BSHS – The British Society for the History of Science

News

New issue of the BJHS (June 2026) out now!

We’re very happy to announce that the June instalment of the BJHS is now available.

Our first two articles focus on museums – Harry Parker examines the ‘politics of display’ in the production of the London Science Museum’s nuclear-energy gallery in the 1980s, while Erin Beeston considers the efforts made by Manchester communities to create a Northern science museum that would ‘rival South Kensington’. Sticking with 20th century research, Eric J Richards investigates Alan Durrant’s work on the inheritance of environmental effects in plants and its connections to Lysenkoism, in part by re-creating some of Durant’s original experiments. João P R Joaquim analyses Redcliffe Salaman’s efforts to create virus free seed potatoes in 1950s Britain, showing how plant virology developed from craft practices to scientific institutionalisation. Daniele Cozzoli and George Bailey both also focus on the circulation of knowledge and the analysis of authority, but do so on the global stage.
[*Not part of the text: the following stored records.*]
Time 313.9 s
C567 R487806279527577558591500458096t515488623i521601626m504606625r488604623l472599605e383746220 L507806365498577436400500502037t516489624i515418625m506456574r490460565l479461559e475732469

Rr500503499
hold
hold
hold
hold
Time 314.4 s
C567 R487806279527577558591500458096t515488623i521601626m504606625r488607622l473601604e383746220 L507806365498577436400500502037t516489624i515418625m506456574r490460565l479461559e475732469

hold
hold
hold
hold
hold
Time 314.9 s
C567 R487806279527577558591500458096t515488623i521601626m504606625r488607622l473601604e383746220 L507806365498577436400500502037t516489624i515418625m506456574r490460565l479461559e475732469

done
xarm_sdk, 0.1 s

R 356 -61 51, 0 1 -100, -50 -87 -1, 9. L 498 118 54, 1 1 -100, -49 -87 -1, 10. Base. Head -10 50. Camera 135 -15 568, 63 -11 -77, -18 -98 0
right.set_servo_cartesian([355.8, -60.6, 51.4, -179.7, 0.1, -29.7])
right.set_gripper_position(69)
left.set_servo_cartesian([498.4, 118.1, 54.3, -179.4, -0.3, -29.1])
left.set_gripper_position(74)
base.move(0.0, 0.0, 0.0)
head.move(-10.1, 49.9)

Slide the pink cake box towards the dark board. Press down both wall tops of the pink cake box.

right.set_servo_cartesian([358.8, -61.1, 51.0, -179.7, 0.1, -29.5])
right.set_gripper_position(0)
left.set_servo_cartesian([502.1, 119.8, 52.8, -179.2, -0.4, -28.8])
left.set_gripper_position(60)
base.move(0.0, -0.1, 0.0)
Cozzoli uses the case of the post-war production of penicillin to reflect on the different strategies used by nations to protect significant military-industrial knowledge and expertise, while Bailey shows how the Nobel laureate, C V Raman, negotiated scientific institutions and imperialism over the course of his career, and the impact this had on the development of science in India.

Our research articles are followed by an essay review by Alexander Stoeger, which reflects on the relationship between science and the city – specifically, Naples, London, and Lisbon – and is in turn followed by our book reviews.

We hope you find much food for thought over the summer in our pages!